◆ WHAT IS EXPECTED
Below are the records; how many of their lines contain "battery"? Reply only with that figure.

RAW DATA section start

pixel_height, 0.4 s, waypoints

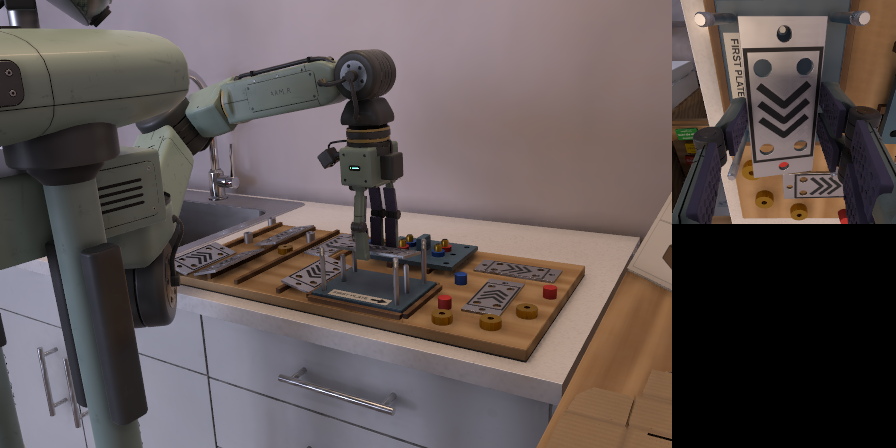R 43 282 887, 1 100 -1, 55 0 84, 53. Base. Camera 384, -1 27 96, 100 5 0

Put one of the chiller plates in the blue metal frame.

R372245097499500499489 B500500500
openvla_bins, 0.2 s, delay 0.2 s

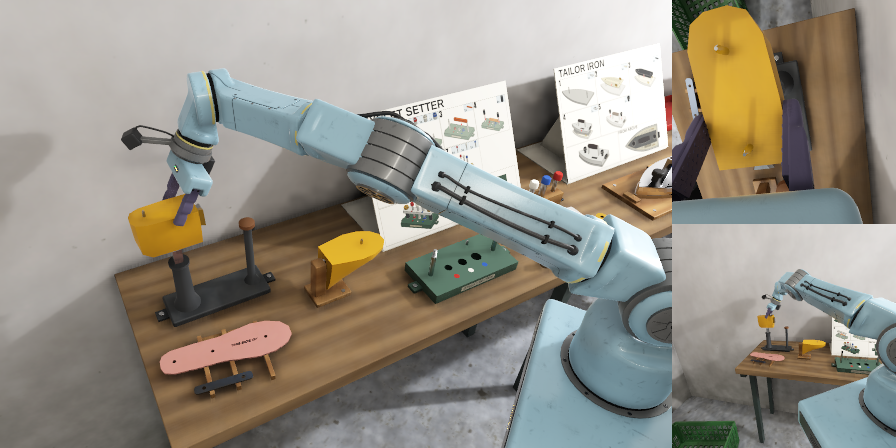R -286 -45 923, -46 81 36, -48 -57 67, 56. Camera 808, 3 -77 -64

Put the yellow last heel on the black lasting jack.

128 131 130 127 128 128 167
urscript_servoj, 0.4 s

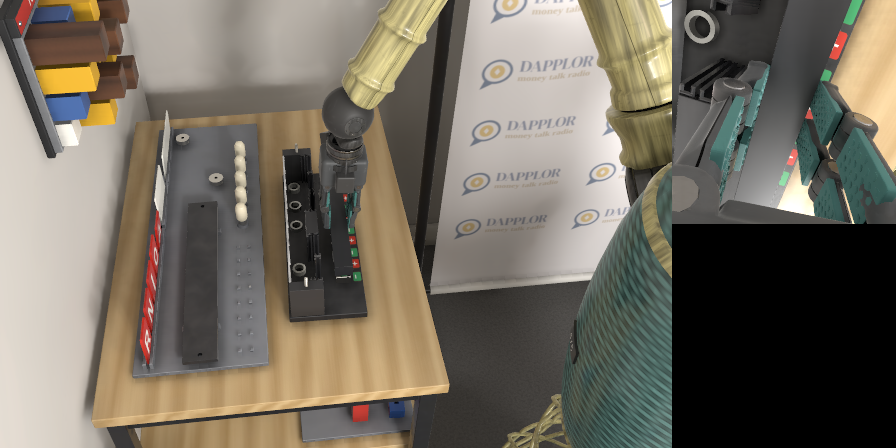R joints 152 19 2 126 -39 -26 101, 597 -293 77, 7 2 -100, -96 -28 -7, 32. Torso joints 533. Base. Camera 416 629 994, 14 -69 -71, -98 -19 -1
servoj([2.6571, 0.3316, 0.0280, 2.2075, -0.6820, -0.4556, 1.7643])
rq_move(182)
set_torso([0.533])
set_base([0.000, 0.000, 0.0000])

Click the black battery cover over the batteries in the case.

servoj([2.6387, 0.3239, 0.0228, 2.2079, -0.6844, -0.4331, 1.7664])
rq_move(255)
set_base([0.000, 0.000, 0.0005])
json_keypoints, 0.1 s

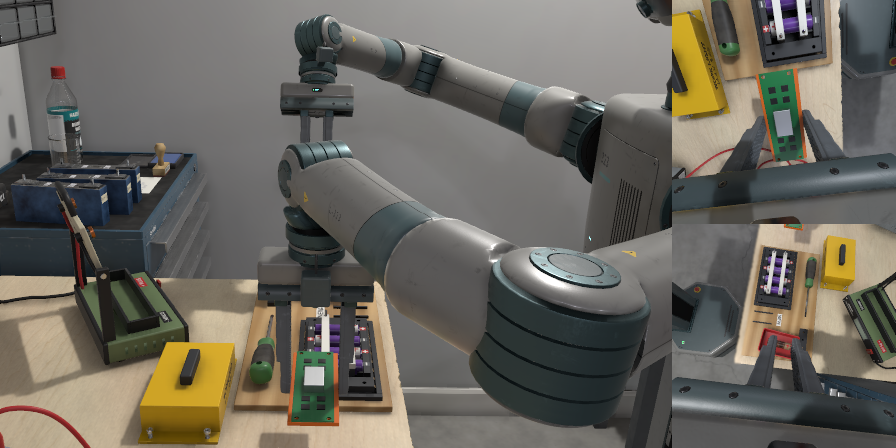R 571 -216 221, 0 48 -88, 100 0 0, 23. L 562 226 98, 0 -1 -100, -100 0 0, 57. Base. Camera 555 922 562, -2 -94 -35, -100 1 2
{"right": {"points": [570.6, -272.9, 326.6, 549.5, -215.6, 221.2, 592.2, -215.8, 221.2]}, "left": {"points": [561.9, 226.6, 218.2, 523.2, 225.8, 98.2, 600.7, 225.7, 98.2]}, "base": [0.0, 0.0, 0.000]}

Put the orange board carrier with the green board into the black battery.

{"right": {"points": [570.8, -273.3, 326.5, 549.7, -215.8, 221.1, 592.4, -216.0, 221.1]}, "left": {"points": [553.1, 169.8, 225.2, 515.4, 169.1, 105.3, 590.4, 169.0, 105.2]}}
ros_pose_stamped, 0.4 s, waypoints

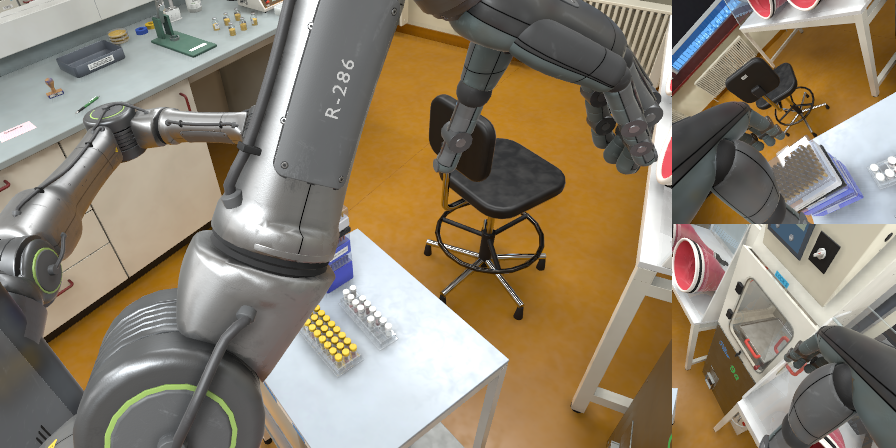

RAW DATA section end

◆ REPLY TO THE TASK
2